# Missing delay in heavyside step function

I found the following task that was inspired by an example in the book A. V. Oppenheim and R. W. Schafer, "Discrete-Time Signal Processing", 3rd Edition, 2014.

Consider the 2nd-order IIR filter $$H(z) = \frac{1}{1 - 2\cos(\theta)z^{-1} + z^{-2}}\,.$$

Show that the impulse response $$h[n] = \frac{\sin(\theta(n+1))}{\sin(\theta)} u[n] \, ,$$ with $$u[n]$$ the heavyside step function.

## My solution:

I started from $$\sin(\theta n) u[n] \leftrightarrow \frac{\sin(\theta)z^{-1}}{1-2\cos(\theta) z^{-1} + z^{-2}} \, ,$$ which I looked up in a table and divided both sides by $$\sin(\theta)$$, i.e. $$\frac{\sin(\theta n)}{\sin(\theta)} u[n] \leftrightarrow \frac{z^{-1}}{1-2\cos(\theta) z^{-1} + z^{-2}} \, .$$ Now I just had to get rid of $$z^{-1}$$, hence I multiplied with $$z$$ in z-domain, which corresponds to a convolution with $$\delta[n+1]$$ in time-domain, i.e. $$\frac{\sin(\theta (n+1))}{\sin(\theta)} u[n+1] \leftrightarrow \frac{1}{1-2\cos(\theta) z^{-1} + z^{-2}} \, .$$

Comparing my solution with $$h[n]$$ in the task above, the only difference is the delayed function $$u[n]$$.

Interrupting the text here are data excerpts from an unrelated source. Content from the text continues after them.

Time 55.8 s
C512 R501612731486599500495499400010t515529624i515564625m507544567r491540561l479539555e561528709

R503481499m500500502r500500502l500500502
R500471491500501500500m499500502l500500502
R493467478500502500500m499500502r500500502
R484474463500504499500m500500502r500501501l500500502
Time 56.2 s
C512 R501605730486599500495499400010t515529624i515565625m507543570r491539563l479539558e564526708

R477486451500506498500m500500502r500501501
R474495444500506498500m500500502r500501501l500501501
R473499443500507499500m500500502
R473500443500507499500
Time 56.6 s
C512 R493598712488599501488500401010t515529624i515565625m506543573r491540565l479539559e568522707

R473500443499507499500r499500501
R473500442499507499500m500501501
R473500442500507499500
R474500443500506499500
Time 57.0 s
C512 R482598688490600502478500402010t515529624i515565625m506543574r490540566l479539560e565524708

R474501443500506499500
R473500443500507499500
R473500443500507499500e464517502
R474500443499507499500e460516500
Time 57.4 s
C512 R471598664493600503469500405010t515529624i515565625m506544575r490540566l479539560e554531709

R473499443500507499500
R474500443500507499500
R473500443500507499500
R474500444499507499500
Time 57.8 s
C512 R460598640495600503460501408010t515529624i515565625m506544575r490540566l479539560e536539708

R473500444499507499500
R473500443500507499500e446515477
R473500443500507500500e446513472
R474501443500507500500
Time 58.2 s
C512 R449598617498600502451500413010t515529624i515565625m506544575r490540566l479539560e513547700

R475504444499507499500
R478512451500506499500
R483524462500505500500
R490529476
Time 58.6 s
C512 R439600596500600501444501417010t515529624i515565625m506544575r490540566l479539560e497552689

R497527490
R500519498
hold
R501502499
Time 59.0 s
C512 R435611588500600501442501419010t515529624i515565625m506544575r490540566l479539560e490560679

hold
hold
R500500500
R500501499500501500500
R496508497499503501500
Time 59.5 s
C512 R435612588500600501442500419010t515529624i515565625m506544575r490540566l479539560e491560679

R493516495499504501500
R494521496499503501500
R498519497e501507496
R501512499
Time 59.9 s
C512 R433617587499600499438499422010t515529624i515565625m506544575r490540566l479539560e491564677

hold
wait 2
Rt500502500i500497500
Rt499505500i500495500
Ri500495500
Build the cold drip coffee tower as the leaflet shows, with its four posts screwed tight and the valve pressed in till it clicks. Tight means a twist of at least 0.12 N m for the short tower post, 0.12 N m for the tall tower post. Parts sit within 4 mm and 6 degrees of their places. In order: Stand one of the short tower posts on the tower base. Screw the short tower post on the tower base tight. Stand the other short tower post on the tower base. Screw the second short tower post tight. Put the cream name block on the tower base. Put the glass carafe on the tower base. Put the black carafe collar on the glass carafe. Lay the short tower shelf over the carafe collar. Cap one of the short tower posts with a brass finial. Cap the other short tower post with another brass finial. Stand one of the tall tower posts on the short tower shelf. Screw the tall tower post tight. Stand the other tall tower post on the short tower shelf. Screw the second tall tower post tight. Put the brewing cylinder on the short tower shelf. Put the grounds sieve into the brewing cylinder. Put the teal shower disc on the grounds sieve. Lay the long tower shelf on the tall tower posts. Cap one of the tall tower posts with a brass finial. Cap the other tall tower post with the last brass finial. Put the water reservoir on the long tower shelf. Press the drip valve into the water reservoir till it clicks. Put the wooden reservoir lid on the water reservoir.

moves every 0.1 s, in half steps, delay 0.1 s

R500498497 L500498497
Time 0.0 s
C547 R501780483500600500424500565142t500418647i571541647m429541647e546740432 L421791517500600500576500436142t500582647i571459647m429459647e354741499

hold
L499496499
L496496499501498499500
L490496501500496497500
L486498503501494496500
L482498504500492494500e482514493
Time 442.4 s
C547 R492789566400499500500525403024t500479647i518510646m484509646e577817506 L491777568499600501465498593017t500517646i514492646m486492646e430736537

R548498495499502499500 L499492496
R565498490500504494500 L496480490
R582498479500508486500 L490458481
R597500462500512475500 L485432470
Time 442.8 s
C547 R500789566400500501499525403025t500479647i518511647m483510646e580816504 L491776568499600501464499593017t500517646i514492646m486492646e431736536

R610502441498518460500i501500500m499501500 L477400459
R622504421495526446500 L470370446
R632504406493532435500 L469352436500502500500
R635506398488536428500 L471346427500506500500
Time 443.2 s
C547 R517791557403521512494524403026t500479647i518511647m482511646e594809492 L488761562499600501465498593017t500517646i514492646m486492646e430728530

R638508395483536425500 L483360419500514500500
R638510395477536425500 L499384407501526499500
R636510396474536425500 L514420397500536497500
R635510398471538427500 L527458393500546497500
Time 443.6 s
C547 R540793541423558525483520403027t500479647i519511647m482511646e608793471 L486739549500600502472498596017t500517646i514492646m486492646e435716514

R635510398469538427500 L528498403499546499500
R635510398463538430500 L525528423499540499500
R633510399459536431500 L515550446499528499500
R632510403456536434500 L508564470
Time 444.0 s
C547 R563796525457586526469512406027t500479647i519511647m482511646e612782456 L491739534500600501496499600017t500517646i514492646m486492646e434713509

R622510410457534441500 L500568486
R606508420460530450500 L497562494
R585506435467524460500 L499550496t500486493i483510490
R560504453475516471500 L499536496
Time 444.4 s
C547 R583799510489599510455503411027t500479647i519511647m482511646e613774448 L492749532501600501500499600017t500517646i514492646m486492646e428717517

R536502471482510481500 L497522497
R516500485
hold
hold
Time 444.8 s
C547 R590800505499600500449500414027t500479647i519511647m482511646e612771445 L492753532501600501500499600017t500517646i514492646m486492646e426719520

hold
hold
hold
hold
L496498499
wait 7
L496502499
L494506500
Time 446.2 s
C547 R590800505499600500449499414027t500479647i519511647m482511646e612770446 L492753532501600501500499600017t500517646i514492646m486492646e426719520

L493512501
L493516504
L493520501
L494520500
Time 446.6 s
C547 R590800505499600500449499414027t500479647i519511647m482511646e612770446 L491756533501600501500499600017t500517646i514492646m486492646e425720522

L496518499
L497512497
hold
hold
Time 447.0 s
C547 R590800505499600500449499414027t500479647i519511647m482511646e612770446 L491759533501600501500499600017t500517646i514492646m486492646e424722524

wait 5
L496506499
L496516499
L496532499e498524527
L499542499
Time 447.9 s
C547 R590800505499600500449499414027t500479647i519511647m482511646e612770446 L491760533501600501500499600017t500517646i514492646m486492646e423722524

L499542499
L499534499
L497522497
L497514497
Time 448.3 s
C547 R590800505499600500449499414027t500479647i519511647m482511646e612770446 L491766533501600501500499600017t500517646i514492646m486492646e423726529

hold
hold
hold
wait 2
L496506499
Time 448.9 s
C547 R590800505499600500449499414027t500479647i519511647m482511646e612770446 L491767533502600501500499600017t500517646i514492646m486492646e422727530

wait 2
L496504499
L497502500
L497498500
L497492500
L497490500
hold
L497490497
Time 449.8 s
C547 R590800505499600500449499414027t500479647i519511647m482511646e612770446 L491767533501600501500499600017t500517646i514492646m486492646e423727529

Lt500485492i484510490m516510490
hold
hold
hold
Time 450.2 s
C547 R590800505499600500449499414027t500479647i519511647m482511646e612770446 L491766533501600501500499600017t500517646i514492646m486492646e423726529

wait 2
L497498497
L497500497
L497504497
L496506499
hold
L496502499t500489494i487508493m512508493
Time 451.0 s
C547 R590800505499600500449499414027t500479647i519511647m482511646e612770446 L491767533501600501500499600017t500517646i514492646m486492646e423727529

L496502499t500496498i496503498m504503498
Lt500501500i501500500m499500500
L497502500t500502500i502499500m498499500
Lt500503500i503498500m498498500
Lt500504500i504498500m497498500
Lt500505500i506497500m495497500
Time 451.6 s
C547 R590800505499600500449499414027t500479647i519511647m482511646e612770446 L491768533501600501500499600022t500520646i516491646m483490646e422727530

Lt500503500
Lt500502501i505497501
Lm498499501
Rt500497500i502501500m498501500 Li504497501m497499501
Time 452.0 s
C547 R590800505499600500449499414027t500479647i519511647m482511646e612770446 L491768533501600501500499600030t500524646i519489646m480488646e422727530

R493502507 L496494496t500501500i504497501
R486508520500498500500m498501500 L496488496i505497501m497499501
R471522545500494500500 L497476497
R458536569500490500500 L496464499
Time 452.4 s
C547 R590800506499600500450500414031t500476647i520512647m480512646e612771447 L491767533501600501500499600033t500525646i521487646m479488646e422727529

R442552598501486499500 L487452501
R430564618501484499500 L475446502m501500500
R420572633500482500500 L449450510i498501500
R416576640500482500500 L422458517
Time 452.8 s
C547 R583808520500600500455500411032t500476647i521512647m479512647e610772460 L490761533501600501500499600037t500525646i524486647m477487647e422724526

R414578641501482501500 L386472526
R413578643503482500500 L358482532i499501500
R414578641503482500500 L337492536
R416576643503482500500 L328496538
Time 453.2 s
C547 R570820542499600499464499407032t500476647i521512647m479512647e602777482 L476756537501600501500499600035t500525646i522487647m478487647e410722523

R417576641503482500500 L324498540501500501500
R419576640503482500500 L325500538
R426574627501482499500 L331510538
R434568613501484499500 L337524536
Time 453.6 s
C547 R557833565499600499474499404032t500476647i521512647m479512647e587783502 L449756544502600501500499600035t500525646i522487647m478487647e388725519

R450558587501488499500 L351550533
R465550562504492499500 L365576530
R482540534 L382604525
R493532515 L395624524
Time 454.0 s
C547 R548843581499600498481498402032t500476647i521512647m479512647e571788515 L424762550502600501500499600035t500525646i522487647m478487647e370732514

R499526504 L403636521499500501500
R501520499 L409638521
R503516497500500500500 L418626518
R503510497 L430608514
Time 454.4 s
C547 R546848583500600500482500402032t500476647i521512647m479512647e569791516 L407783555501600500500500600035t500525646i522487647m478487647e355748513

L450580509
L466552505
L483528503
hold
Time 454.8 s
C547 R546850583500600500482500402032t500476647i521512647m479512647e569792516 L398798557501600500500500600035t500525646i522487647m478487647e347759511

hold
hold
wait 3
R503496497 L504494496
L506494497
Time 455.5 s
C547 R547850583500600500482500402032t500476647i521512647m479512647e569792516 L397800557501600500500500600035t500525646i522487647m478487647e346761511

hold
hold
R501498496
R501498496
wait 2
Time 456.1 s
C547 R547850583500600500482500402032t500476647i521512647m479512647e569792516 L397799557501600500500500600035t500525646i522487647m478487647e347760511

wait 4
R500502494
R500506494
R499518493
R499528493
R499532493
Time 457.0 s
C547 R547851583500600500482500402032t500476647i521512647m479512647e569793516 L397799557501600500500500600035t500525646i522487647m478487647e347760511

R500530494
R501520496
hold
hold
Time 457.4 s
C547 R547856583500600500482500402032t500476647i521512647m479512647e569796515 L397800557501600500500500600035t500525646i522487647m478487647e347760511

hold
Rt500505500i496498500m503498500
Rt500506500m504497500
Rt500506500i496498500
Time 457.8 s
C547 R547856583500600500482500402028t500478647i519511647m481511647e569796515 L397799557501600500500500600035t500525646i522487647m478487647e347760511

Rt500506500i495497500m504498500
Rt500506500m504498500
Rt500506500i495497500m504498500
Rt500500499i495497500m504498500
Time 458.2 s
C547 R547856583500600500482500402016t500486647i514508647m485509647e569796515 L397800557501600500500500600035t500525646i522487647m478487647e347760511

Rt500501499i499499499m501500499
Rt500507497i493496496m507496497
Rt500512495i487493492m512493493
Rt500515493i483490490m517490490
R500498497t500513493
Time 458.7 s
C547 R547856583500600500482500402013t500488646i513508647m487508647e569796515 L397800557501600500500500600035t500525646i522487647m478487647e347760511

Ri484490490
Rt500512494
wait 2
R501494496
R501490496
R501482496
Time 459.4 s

Does anybody see what I might did wrong or what properties can be exploited here?

We know that $$\displaystyle \frac{\sin(\theta (n+1))}{\sin(\theta)} u[n+1]$$ has value $$0$$ for $$n < -1$$ since $$u[n+1]=0$$ for $$n < -1$$. At $$n=-1$$, $$u[n+1]$$ jumps to value $$1$$, but $$\sin(\theta (n+1))\bigr|_{n=-1} = \sin(\theta (-1+1))$$ has value $$0$$, and so $$\displaystyle \frac{\sin(\theta (n+1))}{\sin(\theta)} u[n+1]$$ just happens to equal $$\displaystyle \frac{\sin(\theta (n+1))}{\sin(\theta)} u[n]$$.
No need to convolve with $$\delta[n+1]$$ (or subtract $$\delta[n+1]$$ as Ch. Siva Ram Kishore suggests, why I don't know).